Или вот совсем недавно, под моим окном, в тихом и мирном Беляеве в ясную морозную новогоднюю ночь из двух соседних подъездов от двух веселящихся компаний вышли покурить два похожих друг на друга молодых человека. Поприветствовали друг друга. С Новым наступившим годом поздравили. Стоят, поеживаясь в легких праздничных костюмчиках. Один другому так ненавязчиво и говорит:
– Я тебя прямо сейчас убить могу, – так неожиданно и непонятно, к чему. И незлобно вроде. – Соседи ведь по дому, по месту жительства. – Запросто. – А сам руки в карманах держит и чуть подрагивает. Холодно все-таки. Новогодняя ведь ночь. Курят.
– Чего? – не понимает сосед.
– Запросто.
– Перестань пиздеть.
– Блядь, не веришь? – в голосе нарастает некая тревожная непонятность, не прочитываемая собеседником только по причине полной или половинной (но вполне достаточной) расслабленности сознания и внимания. – Не веришь, сука, – холодно констатирует, вынимает из кармана пистолет и стреляет прямо в голову неверящему. Тот, естественно, падает и, пару раз дернувшись на месте, на белейшем новогоднем снегу, чуть-чуть подпорченном немногими пятнышками крови, кончает свою незадачливую жизнь. И все это под моим окном. А вы говорите.
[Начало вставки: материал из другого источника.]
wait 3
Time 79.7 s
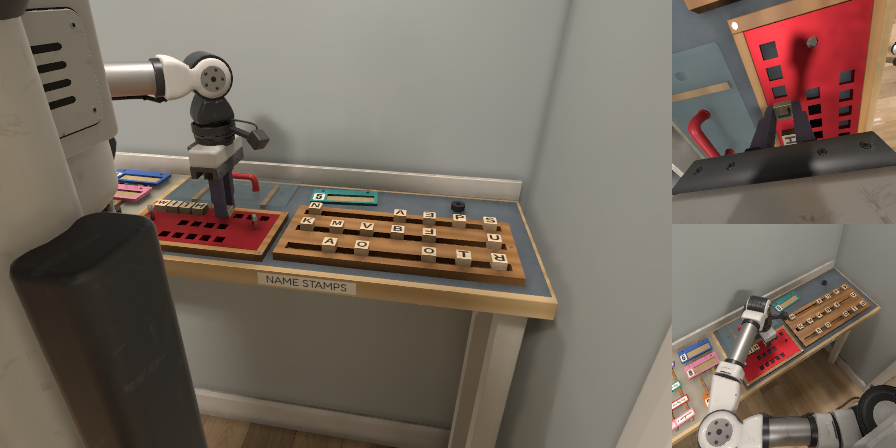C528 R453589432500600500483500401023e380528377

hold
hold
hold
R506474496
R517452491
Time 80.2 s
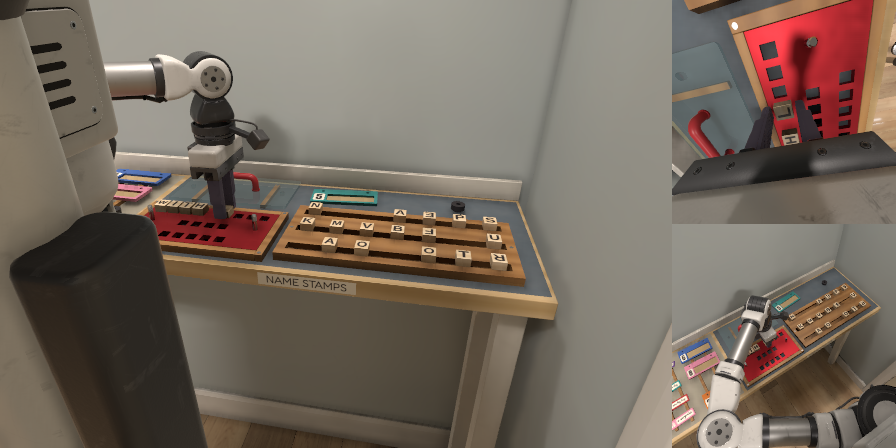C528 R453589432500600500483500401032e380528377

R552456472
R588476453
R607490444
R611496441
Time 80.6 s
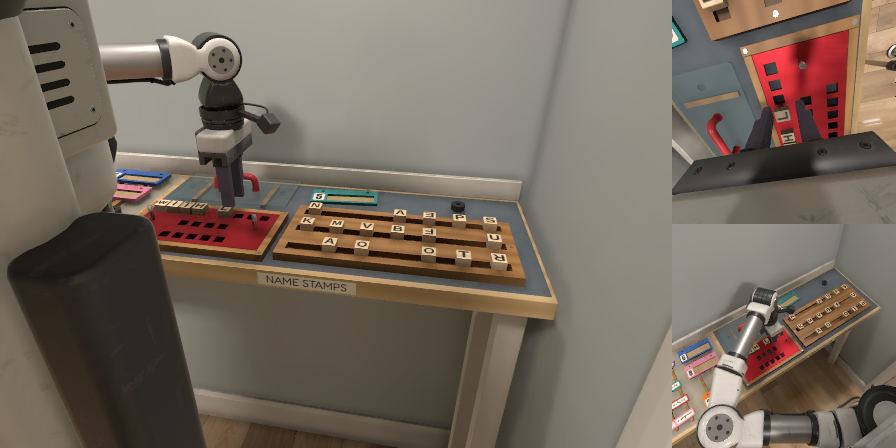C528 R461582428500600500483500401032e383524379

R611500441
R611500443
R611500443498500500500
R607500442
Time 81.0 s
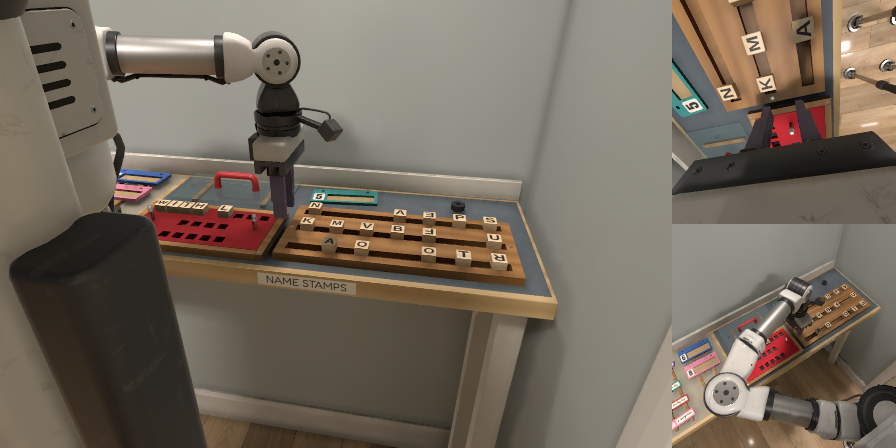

Но местные воды, леса, просеки – отдохновение для всех, не любящих тесные, чреватые подобными осложнениями, помещения, людские контакты и многолюдные веселья. Пусть как умеют веселятся там сами. А одиночки бредут вдоль так и не совершившейся высоковольтной линии в полнейшем одиночестве, окруженные в должной мере, даже с преизбытком, заменяющим ее, включающимся и мгновенно выключающимся и включающимся в полную силу опять, металлическим звоном насекомых. В момент его стремительного и яростного включения звон, действительно, нестерпим и, кажется, вот-вот разразится шипящим прожигающим разрядом электричества. Все контуры засветятся голубоватым сиянием и легкими струйками дыма испаряющейся плоти. В воздухе тревожно и освободительно запахнет преизбыточным озоном. Но ненадолго. Через мгновение все снова обретает первоначальный и равновесный облик. Многие за разговором и не заметят. Поднимут в удивлении брови – что-то такое вроде бы промелькнуло? И молча побредут дальше. Только слышно тяжелое дыхание немолодых женщин, томимых высоким давлением и астматическими признаками.
– Было прохладно, а сейчас вроде жарковато, – нарушает молчание низкорослая женщина, обращаясь к другой дородной. – Не поймешь их, – останавливается снять с себя крупновязаную, сотворенную ею же самою в долгие зимние московские или питерские вечера шерстяную кофту.
– Тут быстро облака набегают, – справедливо замечает собеседница.